There was the tactical wit that saw Swiatek take the pace off a first serve, eliciting a short return from which she was able to rifle a winner. There was the athletic defending that kept the Pole alive long enough, in a rally where she was second best from start to finish, for Giorgi to go long. There was the smart body serve that carried her to deuce, and another bold flourish when she faced a fourth break point, a heavy crosscourt forehand that Giorgi barely reached.
Above all, though, it was Swiatek’s focus and composure that shone through. It is easy to underestimate those virtues, yet they are the foundation of her success. All the shots and all the tactical smarts in the world are as nothing without the concentration and presence of mind to apply them. As is so often the case with Swiatek, a casual glance at the scoreline might suggest a straightforward victory, but it is her mental steel, so painstakingly nurtured in tandem with sports psychologist Daria Abramowicz, that makes such emphatic results possible.
And yes, of course it is easier to think clearly and execute your shots when you already have a healthy lead. But the Pole will have been aware of the importance of that game, just as she will have known how dangerous Giorgi can be when she gets on a roll. Who knows what might have happened had the Italian broken at that point? Swiatek’s industry and application rendered the question moot.
“I was kind of in a positive attitude,” said the 22-year-old, who is bidding to win the “sunshine double” of Indian Wells and Miami for the second time in three years.
“I already know that I could do it two years ago, so this experience has taught me that there’s no need to worry or panic, you just have to really use every minute on court to be focused and get the right feeling.
“That’s all you can do. You don’t know if it’s going to come or not.”
Of late, it has come more often than not.
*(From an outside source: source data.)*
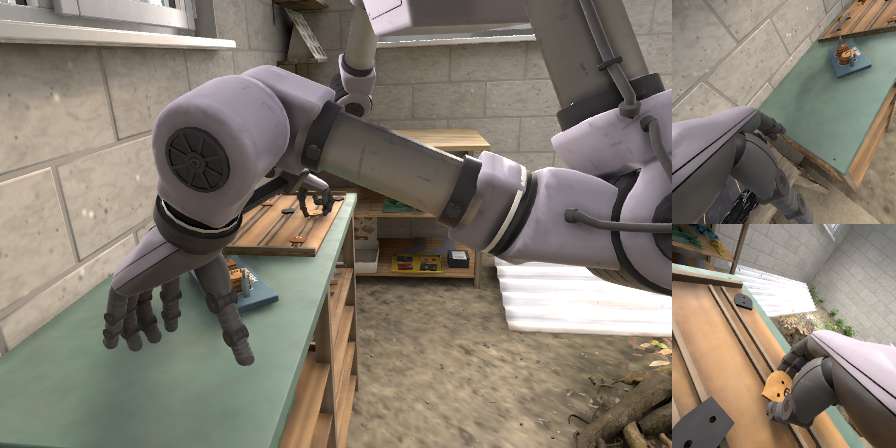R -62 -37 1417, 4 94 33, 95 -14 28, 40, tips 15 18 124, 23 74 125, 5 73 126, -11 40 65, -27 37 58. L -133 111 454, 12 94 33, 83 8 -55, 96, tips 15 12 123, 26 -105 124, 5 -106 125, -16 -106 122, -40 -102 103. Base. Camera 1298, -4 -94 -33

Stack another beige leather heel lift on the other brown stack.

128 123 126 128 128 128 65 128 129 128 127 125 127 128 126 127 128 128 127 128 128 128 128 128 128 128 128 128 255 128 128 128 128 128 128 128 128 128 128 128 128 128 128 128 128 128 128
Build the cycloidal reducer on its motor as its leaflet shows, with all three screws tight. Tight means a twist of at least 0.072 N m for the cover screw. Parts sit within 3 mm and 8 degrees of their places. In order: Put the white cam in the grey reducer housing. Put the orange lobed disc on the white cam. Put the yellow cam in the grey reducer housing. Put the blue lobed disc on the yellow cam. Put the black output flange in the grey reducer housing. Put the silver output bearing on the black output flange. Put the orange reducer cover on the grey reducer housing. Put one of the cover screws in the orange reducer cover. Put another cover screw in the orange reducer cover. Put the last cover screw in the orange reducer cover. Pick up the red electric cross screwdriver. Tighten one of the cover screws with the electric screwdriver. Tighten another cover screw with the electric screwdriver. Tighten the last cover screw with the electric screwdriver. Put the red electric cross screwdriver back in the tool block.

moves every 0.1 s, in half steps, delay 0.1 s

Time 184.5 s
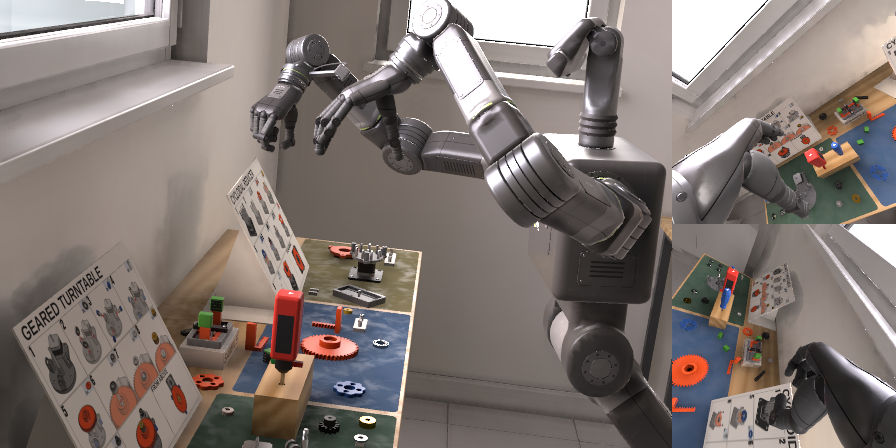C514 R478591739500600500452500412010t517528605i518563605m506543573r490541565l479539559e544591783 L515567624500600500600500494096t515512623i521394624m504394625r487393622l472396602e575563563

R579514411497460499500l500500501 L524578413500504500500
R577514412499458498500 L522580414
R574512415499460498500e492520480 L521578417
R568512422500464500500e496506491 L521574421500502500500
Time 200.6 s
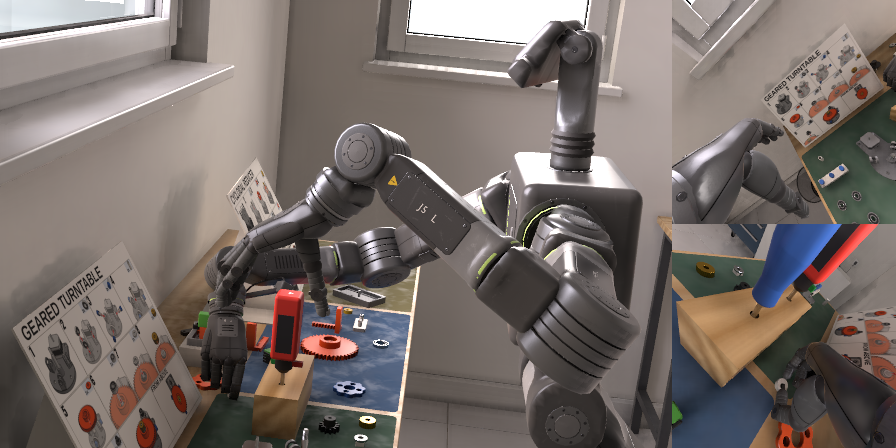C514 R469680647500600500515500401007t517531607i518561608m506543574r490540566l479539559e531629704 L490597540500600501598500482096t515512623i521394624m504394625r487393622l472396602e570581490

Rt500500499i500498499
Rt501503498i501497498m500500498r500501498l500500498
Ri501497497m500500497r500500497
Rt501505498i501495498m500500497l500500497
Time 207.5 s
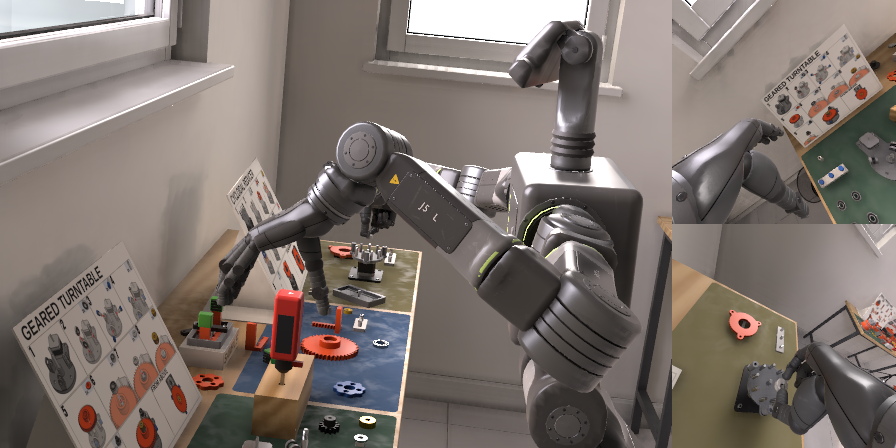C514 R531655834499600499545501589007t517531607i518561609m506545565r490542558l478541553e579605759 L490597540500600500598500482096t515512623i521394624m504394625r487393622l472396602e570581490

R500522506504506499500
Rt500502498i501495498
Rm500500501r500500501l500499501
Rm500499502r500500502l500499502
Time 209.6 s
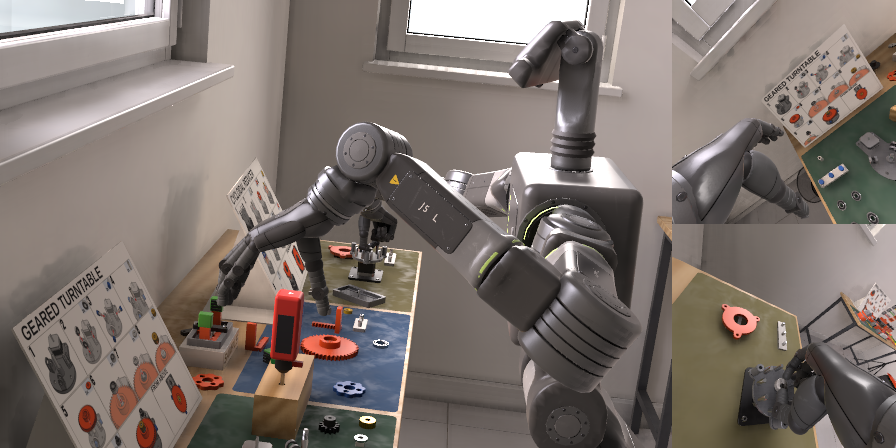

A third-round loss to Linda Noskova at the Australian Open is the only significant blot on a season that has included WTA 1000 titles in Qatar and Indian Wells. Swiatek avenged that defeat when she met Noskova in the California desert earlier this month, and she will have the opportunity to make it a double dose of playback when she faces the Czech teenager again in the next round here.
“Pretty interesting,” said Swiatek of a third meeting in three months with the 31st-ranked Noskova. “It would be nice if the WTA could draw [differently] so we don’t get bored. I’m kidding.
“Playing against her is tough, as you could see in Australia. I’m going to focus on myself and learn what I did wrong, what I did good in our last matches, and just use that knowledge so I can play in a solid way, really efficiently.”
It is an art she is rapidly perfecting.